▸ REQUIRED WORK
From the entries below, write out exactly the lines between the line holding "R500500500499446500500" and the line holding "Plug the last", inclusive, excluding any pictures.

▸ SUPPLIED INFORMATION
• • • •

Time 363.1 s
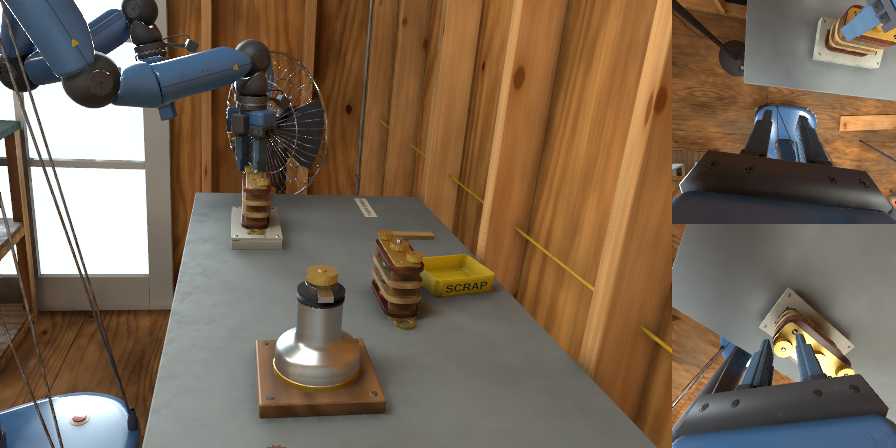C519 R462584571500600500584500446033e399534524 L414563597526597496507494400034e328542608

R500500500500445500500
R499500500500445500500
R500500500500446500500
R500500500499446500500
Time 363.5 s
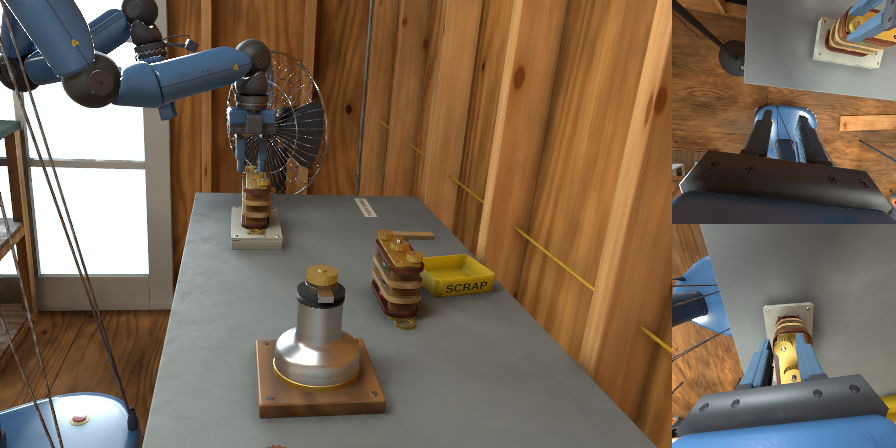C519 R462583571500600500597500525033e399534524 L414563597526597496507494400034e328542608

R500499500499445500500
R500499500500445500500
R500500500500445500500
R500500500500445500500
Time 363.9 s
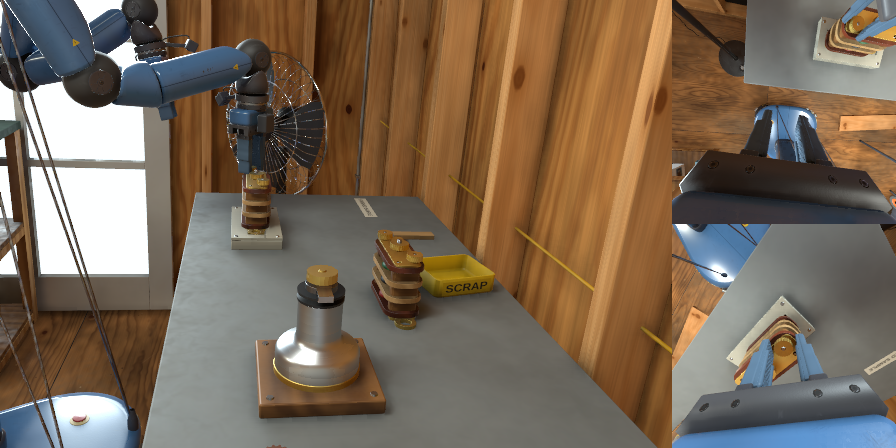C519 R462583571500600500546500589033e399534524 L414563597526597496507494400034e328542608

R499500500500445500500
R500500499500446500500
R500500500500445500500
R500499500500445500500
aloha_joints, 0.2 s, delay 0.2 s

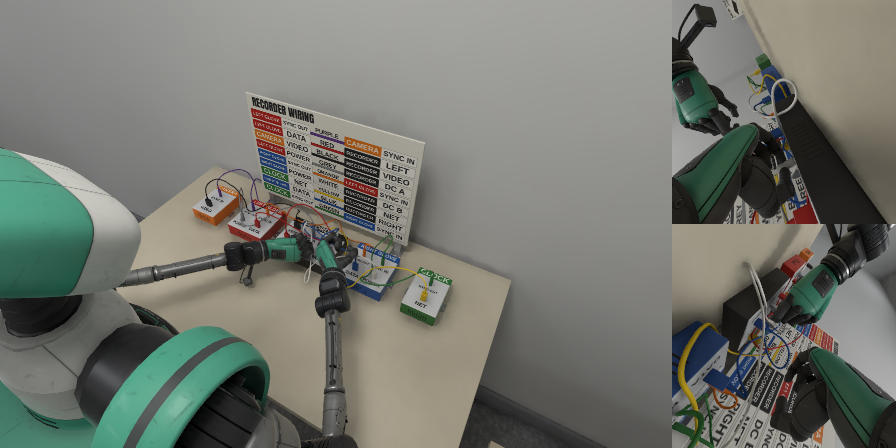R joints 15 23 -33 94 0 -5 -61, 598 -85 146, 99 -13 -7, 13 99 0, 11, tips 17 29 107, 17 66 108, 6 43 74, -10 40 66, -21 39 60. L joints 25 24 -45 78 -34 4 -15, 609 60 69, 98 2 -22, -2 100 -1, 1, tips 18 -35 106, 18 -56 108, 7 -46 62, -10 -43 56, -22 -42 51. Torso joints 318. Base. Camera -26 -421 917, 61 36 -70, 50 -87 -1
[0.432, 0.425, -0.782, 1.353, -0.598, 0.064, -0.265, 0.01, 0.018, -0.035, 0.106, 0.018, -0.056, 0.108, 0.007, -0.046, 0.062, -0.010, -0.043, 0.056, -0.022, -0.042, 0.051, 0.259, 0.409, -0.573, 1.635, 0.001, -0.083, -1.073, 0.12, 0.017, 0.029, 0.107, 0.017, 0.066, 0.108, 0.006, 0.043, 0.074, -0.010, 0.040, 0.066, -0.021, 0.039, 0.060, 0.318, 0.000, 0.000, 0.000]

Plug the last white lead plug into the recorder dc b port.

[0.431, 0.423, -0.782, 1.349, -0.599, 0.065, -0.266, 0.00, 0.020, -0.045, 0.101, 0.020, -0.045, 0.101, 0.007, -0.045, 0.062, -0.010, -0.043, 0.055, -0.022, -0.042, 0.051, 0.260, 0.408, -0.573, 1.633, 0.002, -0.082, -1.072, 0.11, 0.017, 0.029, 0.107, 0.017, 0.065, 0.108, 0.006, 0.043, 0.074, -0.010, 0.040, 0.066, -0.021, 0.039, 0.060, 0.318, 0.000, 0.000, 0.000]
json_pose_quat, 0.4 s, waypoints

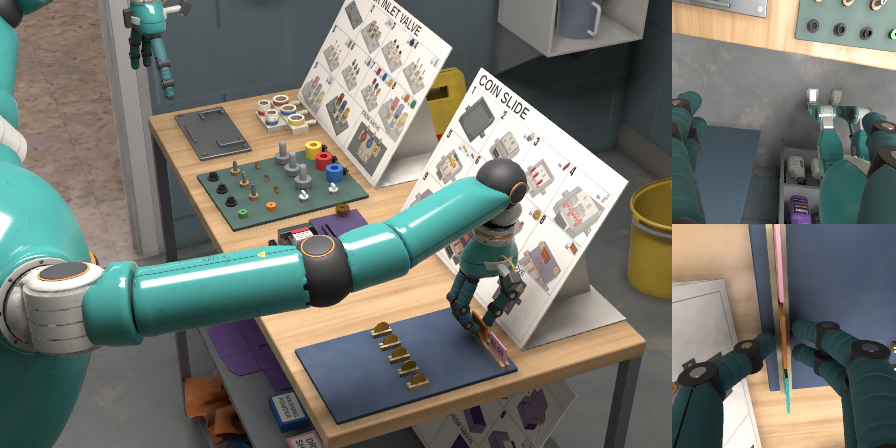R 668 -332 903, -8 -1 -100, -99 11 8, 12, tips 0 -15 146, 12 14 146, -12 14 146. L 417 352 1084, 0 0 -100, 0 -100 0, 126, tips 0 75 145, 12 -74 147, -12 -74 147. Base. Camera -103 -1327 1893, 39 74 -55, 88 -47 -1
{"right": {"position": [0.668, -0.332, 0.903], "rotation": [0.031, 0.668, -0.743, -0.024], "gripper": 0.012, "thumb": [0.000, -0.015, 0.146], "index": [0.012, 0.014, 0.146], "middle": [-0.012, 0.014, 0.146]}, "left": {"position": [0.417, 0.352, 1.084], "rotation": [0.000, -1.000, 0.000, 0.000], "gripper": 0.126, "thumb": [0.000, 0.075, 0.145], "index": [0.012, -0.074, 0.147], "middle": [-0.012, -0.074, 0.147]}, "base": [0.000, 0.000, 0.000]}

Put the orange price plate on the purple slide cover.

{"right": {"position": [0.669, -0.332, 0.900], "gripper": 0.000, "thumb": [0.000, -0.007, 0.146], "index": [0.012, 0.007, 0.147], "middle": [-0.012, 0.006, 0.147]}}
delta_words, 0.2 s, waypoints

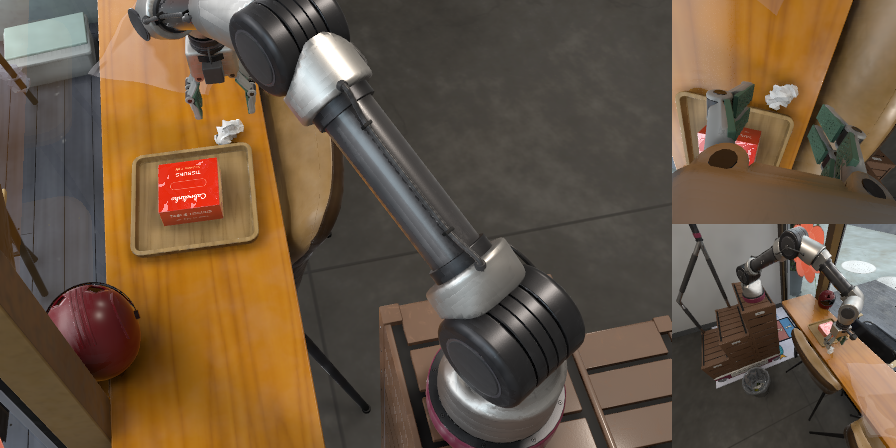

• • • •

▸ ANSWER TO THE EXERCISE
R500500500499446500500
Time 363.5 s
C519 R462583571500600500597500525033e399534524 L414563597526597496507494400034e328542608

R500499500499445500500
R500499500500445500500
R500500500500445500500
R500500500500445500500
Time 363.9 s
C519 R462583571500600500546500589033e399534524 L414563597526597496507494400034e328542608

R499500500500445500500
R500500499500446500500
R500500500500445500500
R500499500500445500500
aloha_joints, 0.2 s, delay 0.2 s

R joints 15 23 -33 94 0 -5 -61, 598 -85 146, 99 -13 -7, 13 99 0, 11, tips 17 29 107, 17 66 108, 6 43 74, -10 40 66, -21 39 60. L joints 25 24 -45 78 -34 4 -15, 609 60 69, 98 2 -22, -2 100 -1, 1, tips 18 -35 106, 18 -56 108, 7 -46 62, -10 -43 56, -22 -42 51. Torso joints 318. Base. Camera -26 -421 917, 61 36 -70, 50 -87 -1
[0.432, 0.425, -0.782, 1.353, -0.598, 0.064, -0.265, 0.01, 0.018, -0.035, 0.106, 0.018, -0.056, 0.108, 0.007, -0.046, 0.062, -0.010, -0.043, 0.056, -0.022, -0.042, 0.051, 0.259, 0.409, -0.573, 1.635, 0.001, -0.083, -1.073, 0.12, 0.017, 0.029, 0.107, 0.017, 0.066, 0.108, 0.006, 0.043, 0.074, -0.010, 0.040, 0.066, -0.021, 0.039, 0.060, 0.318, 0.000, 0.000, 0.000]

Plug the last white lead plug into the recorder dc b port.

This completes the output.